“Once, not long ago,” we learn in a prologue for The Band’s Visit (at the Ethel Barrymore Theatre), “a group of musicians came to Israel from Egypt. You probably didn’t hear about it. It wasn’t very important.” Bravo for one of Broadway’s least-explored virtues, humility. That dry, slightly arch tone carries on throughout this bittersweet musical, and the effect it creates is enchanting.

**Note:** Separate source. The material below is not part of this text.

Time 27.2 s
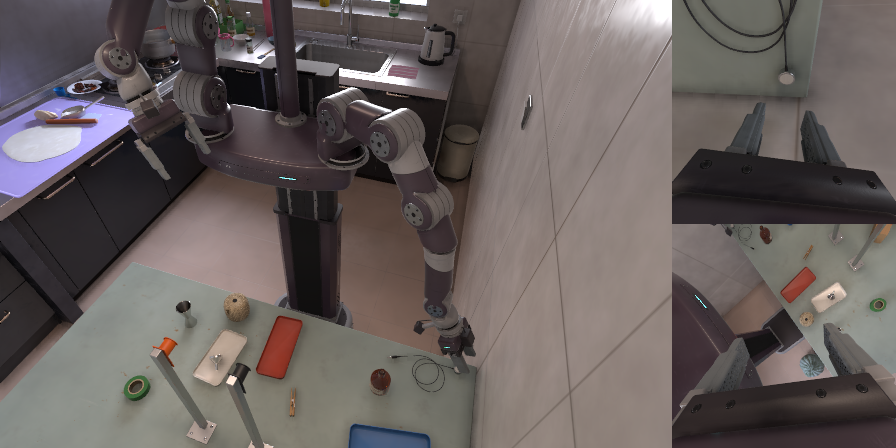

This is one of the true standouts of the Broadway season.
Based on the non-musical 2007 Israeli film of the same title, the show matches infectious musical numbers with an enticingly low-key story. The Alexandria Ceremonial Police Orchestra, invited to Israel to play at an Arab cultural center in an arts-loving city called Petah Tikvah, takes the wrong bus and instead arrives in Bet Hatikvah, a dusty nowheresville in the desert. Polite and stiff in their baby-blue uniforms, speaking only faltering English (and no Hebrew), the band members are dejected and marooned. One musician’s patented pickup line, “Do you like Chet Baker?” doesn’t seem to be working very well, possibly because it comes out sounding like “Do you like Shit Becker?”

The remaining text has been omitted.